13. Kubernetes: where does it come from

  • Developed from lessons learned via Borg
  • Become available with the initial release of Docker in March 2013

14. Kubernetes: applications versus services

  • A service is a process that:
    • is designed to do a small number of things (often just one).
    • has no user interface and is invoked solely via some kind of API.
  • An application is a process that:
    • has a user interface (even if it’s just a command line) and
    • often performs lots of different tasks. It can also expose an API,
  • It is common for applications to call several service behind the scenes

15. Kubernetes: what does it have?

  • Kubelet: a special background process responsible for create, destroy, and monitor containers on a host.
  • Proxy: a simple network proxy used to separate IP address of the container from the service it provides.
  • cAdvisor: collects, aggregates, processes, and exports information about running containers.

  • Pods
    • A collection of containers and volumes that are bundled and scheduled together because they share a common resource (same file system or IP address).
    • Docker: Each container gets its own IP
    • Kubernetes: Containers of a pod share the same address.
    • A pod emulates a logical host (like a VM) to the containers.

  • Important:
    • Kubernetes schedules and orchestrates things at the pod level, not at the container level.
    • Containers running in the same pod have to be managed together (shared fate).
    • Management transparency: You don’t have to micromanage processes within a pod.

16. What Kubernetes learned from Borg

  • Rejection of the job concept and organize around the concept of pods.
    • labels are used to described the objects (jobs, services, …) and their desired states.
  • IP addresses are mapped to pods and services and not physical computers.
  • Optimizations for high-demand jobs.
  • The perception of Kubernetes’ kernel as an operation system kernel for a distributed system.

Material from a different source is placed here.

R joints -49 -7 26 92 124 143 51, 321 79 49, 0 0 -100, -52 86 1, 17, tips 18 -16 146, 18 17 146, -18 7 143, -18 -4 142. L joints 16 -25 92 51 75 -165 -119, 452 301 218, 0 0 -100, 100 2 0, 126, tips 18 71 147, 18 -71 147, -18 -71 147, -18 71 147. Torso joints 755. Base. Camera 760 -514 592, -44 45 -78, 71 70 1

17. Borg, Oemga, and Kubernetes

  • Burns, Brendan, Brian Grant, David Oppenheimer, Eric Brewer, and John Wilkes. “Borg, Omega, and Kubernetes.” Queue 14, no. 1 (2016): 10.
  • Borg:
    • Isolation through the root file system (chroot, cgroups).
    • A modern container is more than just an isolation mechanism: It is also an image, files that make up the applications that runs inside the container.
  • Application-oriented infrastructure
    • Containerization transform the data center from being machine-oriented to being application-oriented.
    • Containers encapsulate the application environment, abstracting away many details of machines and OS from the application developer and the deployment infrastructure.
    • Managing containers means managing applications rather than machines.
  • Application environment
    • Decoupling of image and OS.
    • Hermetic image:
      • What is hermetic?
      • Encapsulation almost all dependencies except Linux kernel system-call interface.
  • Containers as the unit of management
    • Relieves application developers and operations teams from worrying about specific details of machines and OS.
    • Provides the infrastructure team flexibility to roll out new hardware and upgrade the OS with minimal impact on running applications and their developers.
    • Ties telemetry collected by the management system to applications rather than to machines.

18. Orchestration is only the beginning …

  • Many new systems have been built around Borg to improve its container-management services
  • Naming and service discovery
  • Master election
  • Application-aware load balancing
  • Horizontal and vertical scaling
  • Kubernetes attempts to avoid escalating complexity through a consistent approach in its API.

19. Other container management system

  • Recalling Hadoop YARN (Yet Another Resource Negotiator)
    • Second generation scheduler for Hadoop (Open-source implementation of Google File System)
    • Deployment of software frameworks as jobs
  • Apache Mesos is more similar to YARN and Borg than Kubernetes
    • Cluster management system
    • Containers are executed as jobs.
  • Twitter’s Aurora is a scheduler running on top of Mesos.
    • Configurations are more complex, but is still a cluster management system.

Key Points

  • Container orchestration systems grow from traditional